How long can one entrepreneur carry a packaged food company before turning to outside investment? Hamdi Ulukaya, the founder of Greek-yogurt maker Chobani and our cover profile interview in January as he collected Global Entrepreneur of the year, is about to answer that question.

Ulukaya began Chobani with a Small Business Association backed loan that allowed him to buy a dilapidated factory in upstate New York, but the company has never raised equity. Ulukaya was considering an initial public offering for Chobani, but is now said to be considering an institutional investment for 20 percent of the company, according to a Reuters report.

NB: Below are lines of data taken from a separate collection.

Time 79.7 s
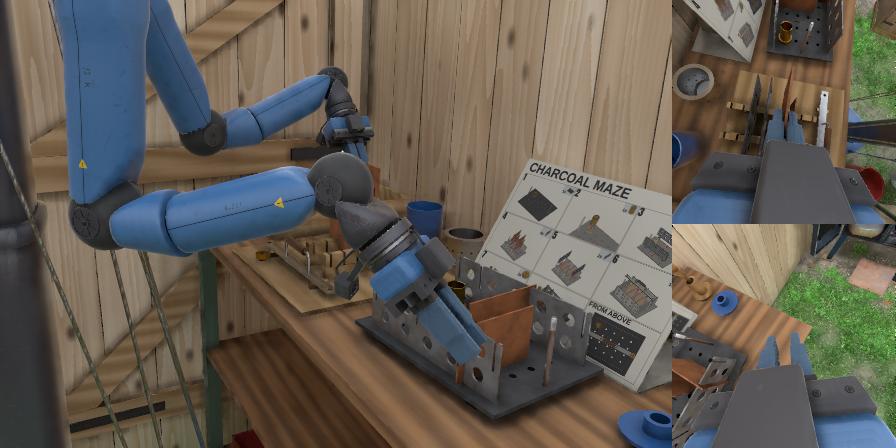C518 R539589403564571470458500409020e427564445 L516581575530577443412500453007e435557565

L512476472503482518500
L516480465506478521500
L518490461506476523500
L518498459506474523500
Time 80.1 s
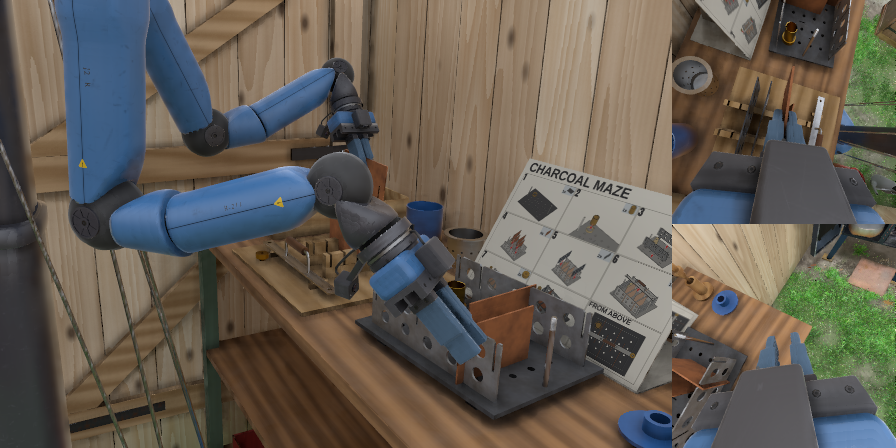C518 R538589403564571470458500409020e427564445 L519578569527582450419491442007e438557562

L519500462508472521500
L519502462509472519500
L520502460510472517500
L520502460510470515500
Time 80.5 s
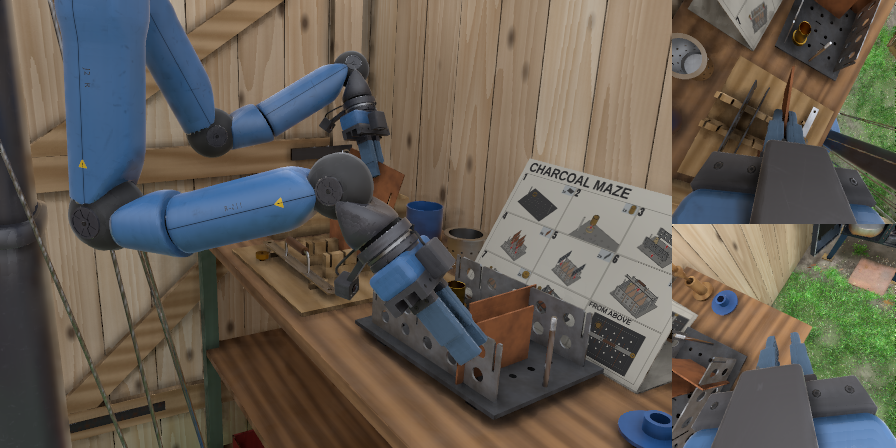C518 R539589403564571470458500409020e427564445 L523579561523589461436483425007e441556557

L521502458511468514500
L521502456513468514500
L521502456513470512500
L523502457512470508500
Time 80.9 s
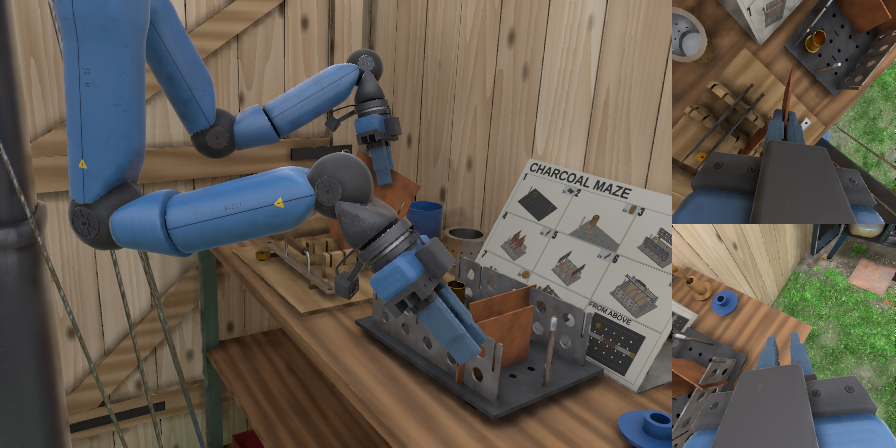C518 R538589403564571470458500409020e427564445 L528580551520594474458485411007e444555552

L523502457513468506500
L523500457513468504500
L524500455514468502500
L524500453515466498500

Reuters says that Chobani is valued at about $2.5 billion with suggested annual revenues of more than $1 billion, a figure that, when our managing Editor Richard Alvin spent time with Ulukaya in late 2013 he refused to deny.

Few packaged food companies get to even $3 let alone $30 million in revenues without institutional investment. A statistic Happy Family founder Shazi Visram disclosed in an interview with us late last year. Visram’s company reached more than $60 million in revenues before she sold it to Danone. Up until that point, Visram had funded Happy Family with angel investments from approximately 200 individuals. Chobani is perhaps the largest fully-independent company in its industry.

Despite its remarkable growth–Chobani was founded only eight years ago–the company is now facing competition from more established brands, in the form of Danone’s Oikos yogurt and General Mills’ Yoplait. Greek yogurt, which was hardly known in the U.S. before Chobani began making it, is now about a $7.5 billion industry and is available in the UK at Tesco and selected other stores.